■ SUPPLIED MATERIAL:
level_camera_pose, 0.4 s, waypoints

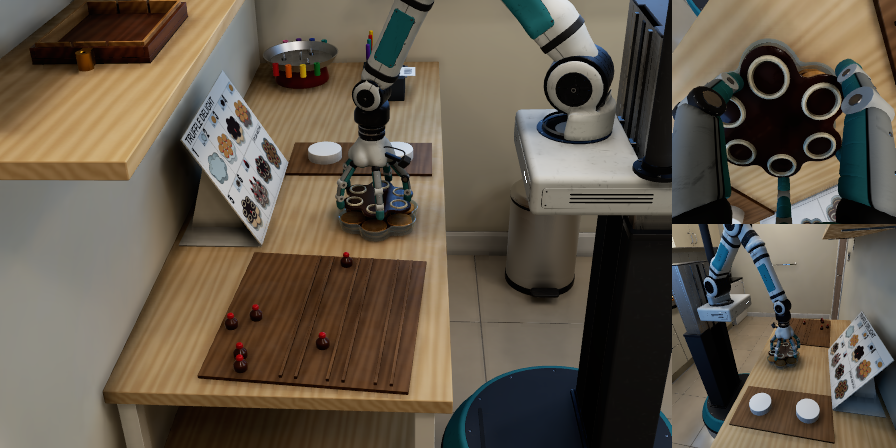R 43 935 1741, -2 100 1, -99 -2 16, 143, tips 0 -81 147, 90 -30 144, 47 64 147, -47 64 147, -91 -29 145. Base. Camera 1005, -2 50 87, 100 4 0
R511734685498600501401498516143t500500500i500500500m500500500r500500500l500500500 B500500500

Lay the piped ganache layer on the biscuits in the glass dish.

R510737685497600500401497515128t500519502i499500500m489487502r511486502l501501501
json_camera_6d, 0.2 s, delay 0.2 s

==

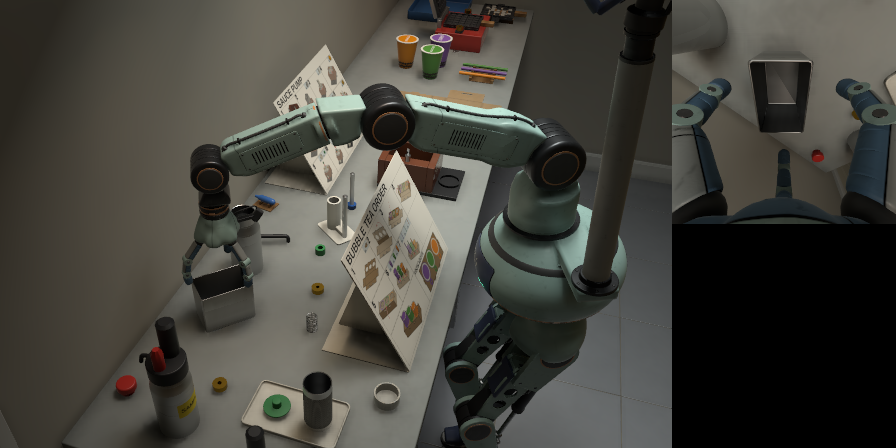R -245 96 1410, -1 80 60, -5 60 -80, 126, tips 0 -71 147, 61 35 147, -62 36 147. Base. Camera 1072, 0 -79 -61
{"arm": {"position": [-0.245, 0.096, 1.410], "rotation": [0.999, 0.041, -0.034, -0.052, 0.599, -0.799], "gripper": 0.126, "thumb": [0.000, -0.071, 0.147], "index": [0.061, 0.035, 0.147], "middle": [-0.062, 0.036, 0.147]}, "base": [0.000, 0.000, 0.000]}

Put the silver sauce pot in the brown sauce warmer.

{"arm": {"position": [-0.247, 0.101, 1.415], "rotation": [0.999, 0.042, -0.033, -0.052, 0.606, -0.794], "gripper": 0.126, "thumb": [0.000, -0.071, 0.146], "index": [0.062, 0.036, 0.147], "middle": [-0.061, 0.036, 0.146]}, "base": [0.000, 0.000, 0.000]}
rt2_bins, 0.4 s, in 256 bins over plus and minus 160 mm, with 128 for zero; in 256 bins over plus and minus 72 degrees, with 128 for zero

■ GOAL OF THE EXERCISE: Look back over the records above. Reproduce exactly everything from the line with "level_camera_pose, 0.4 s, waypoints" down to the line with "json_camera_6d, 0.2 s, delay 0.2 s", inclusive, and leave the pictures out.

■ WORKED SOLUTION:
level_camera_pose, 0.4 s, waypoints

R 43 935 1741, -2 100 1, -99 -2 16, 143, tips 0 -81 147, 90 -30 144, 47 64 147, -47 64 147, -91 -29 145. Base. Camera 1005, -2 50 87, 100 4 0
R511734685498600501401498516143t500500500i500500500m500500500r500500500l500500500 B500500500

Lay the piped ganache layer on the biscuits in the glass dish.

R510737685497600500401497515128t500519502i499500500m489487502r511486502l501501501
json_camera_6d, 0.2 s, delay 0.2 s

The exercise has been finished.